When running in headed mode (`--headed`), the browser shows visual effects illustrating what n1 is doing (clicking, scrolling, typing). To disable it, use `--no-visualize`:

```bash
frontend-visualqa verify http://localhost:3000 \
  --headed --no-visualize \
  --claims 'The API status indicator shows Active'
```

The MCP tool `verify_visual_claims` accepts a per-call `visualize` parameter to control this independently of the server's default.

Overlay elements are automatically hidden during screenshot capture so they never appear in evidence sent to n1 or saved artifacts.

## Writing good claims

Claims should be observable, scoped, and provable from pixels.

| Good | Weak |
|------|------|
| The cart total is $261.37 | The cart works correctly |
| The product price shows $149.99 in monospace font | The page looks polished |
| At 375px width, the stat cards stack in a single column | The dashboard is responsive |

If a claim requires interaction first, use `--navigation-hint` instead of encoding steps in the claim text.

## Known limitations

- **Native `<select>` dropdowns** — n1 cannot see or interact with native HTML `<select>` dropdown options because they render as OS-level widgets outside the browser viewport. If your page uses native selects, replace them with custom in-browser dropdown components for visual testing, or pre-fill the selection via URL parameters.

## Result statuses

| Status | Meaning |
|--------|---------|
| `passed` | Claim matched the visual evidence |
| `failed` | Claim was visually false |
| `inconclusive` | Runner explored but couldn't determine confidently |
| `not_testable` | Environment blocked verification (server down, auth wall) |

## Reporters

Output format for persisted artifacts. Does not affect CLI stdout or MCP tool responses (always native JSON).

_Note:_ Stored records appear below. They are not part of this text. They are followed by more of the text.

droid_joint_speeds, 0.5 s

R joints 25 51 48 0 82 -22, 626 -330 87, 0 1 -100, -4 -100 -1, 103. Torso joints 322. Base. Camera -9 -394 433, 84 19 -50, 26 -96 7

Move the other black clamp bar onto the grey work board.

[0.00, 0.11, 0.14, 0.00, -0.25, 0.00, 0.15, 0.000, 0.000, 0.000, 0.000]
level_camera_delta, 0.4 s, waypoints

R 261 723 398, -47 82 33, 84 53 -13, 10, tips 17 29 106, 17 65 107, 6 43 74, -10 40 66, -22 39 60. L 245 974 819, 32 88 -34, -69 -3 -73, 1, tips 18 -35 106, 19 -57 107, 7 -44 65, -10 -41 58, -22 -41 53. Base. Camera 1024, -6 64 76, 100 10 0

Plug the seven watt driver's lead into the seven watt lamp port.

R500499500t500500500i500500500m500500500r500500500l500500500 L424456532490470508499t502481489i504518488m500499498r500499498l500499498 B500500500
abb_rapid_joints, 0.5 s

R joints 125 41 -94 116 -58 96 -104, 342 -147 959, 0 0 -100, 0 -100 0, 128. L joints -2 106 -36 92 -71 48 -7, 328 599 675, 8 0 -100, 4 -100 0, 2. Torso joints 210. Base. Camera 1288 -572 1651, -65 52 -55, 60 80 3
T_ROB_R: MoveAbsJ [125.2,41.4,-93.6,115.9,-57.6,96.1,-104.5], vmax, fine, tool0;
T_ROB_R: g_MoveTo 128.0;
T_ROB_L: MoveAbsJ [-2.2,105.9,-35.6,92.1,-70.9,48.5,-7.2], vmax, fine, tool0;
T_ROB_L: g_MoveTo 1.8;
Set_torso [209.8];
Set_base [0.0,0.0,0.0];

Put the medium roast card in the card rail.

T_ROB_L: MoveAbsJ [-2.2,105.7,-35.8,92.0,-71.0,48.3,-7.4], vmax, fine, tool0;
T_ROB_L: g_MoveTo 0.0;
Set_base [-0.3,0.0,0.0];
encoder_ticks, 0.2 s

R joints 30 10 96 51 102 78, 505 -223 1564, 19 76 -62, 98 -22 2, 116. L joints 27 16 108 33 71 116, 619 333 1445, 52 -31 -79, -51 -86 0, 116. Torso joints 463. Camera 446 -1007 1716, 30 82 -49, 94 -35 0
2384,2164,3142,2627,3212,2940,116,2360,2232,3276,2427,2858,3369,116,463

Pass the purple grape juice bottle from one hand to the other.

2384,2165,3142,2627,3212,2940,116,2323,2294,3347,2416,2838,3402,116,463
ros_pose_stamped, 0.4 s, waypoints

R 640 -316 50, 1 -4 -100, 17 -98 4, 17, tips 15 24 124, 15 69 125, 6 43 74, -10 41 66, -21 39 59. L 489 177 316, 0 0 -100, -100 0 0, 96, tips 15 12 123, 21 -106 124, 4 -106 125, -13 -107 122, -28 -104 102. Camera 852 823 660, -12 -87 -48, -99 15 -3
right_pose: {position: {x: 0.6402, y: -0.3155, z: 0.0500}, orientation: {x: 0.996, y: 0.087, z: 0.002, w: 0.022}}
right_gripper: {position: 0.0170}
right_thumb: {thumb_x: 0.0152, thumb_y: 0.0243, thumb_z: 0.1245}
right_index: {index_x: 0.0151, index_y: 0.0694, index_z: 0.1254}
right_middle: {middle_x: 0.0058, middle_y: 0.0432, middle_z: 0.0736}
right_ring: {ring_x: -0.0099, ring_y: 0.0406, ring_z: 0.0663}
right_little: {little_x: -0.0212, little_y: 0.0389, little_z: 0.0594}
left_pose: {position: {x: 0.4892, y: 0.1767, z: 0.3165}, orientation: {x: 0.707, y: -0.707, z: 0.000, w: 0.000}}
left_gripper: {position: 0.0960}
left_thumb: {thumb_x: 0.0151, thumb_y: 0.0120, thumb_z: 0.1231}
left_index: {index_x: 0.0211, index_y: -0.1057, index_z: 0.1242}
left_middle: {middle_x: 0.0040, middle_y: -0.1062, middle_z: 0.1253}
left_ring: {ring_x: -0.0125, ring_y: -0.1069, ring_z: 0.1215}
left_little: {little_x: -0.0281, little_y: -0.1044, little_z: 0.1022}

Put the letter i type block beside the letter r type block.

| Reporter | File | Description |
|----------|------|-------------|
| `native` *(default)* | `run_result.json` | Full domain-specific schema with all fields |
| `ctrf` | `ctrf-report.json` | [CTRF](https://ctrf.io/) standard JSON for CI/CD integration |

Each claim result contains:
- **`finding`** — the verdict explanation (what was observed)
- **`proof`** — the decisive artifact paths, step number, and a compact extracted-text preview
- **`page`** — URL and viewport where the claim was evaluated
- **`trace`** — the execution trace: actions taken, screenshot paths, and the saved trace path

<details>
<summary><strong>Example claim result</strong></summary>

```json
{
  "claim": "The monthly quota progress bar is completely filled",
  "status": "failed",
  "finding": "The quota label reads '100%' and '12,500 / 12,500 requests used', but the progress bar is visually only about 65% filled — the bar and the label disagree.",
  "proof": {
    "screenshot_path": "artifacts/run-.../claim-02/step-04.webp",
    "step": 4,
    "after_action": "extract_elements()",
    "text": "Monthly Quota\n12,500 / 12,500 requests used  100%\n...",
    "text_path": "artifacts/run-.../claim-02/step-04.txt"
  },
  "page": {
    "url": "http://localhost:8000/analytics_dashboard.html",
    "viewport": { "width": 1280, "height": 800, "device_scale_factor": 1.0 }
  },
  "trace": {
    "steps_taken": 4,
    "wrong_page_recovered": false,
    "screenshot_paths": ["..."],
    "actions": ["..."],
    "trace_path": "artifacts/run-.../claim-02/action_trace.json"
  }
}
```

`proof.screenshot_path` points to the screenshot n1 was examining when it rendered the verdict.
`proof.text` is intentionally compact for token efficiency; if `proof.text_path` is present, open that file for the full extracted DOM/content readout.
`trace.trace_path` remains action-only, so large text payloads do not bloat the action trace.

</details>

```bash
frontend-visualqa verify http://localhost:3000 \
  --claims 'The checkout total matches the sum of line items' \
  --reporter native --reporter ctrf
```

## Development

```bash
uv sync
uv run playwright install chromium
uv run frontend-visualqa --help
```

Editable install:

```bash
uv pip install -e .
```

## Skill packaging

The canonical skill lives in [skills/frontend-visualqa/SKILL.md](skills/frontend-visualqa/SKILL.md).

- `skills/frontend-visualqa/` is the source of truth.
- `.agents/skills/frontend-visualqa/` is a compatibility wrapper for Codex and other OpenAI-compatible installers.
- `.claude-plugin/` and `.cursor-plugin/` contain plugin marketplace manifests.
- `docs/skill-ecosystem.md` records the packaging rationale.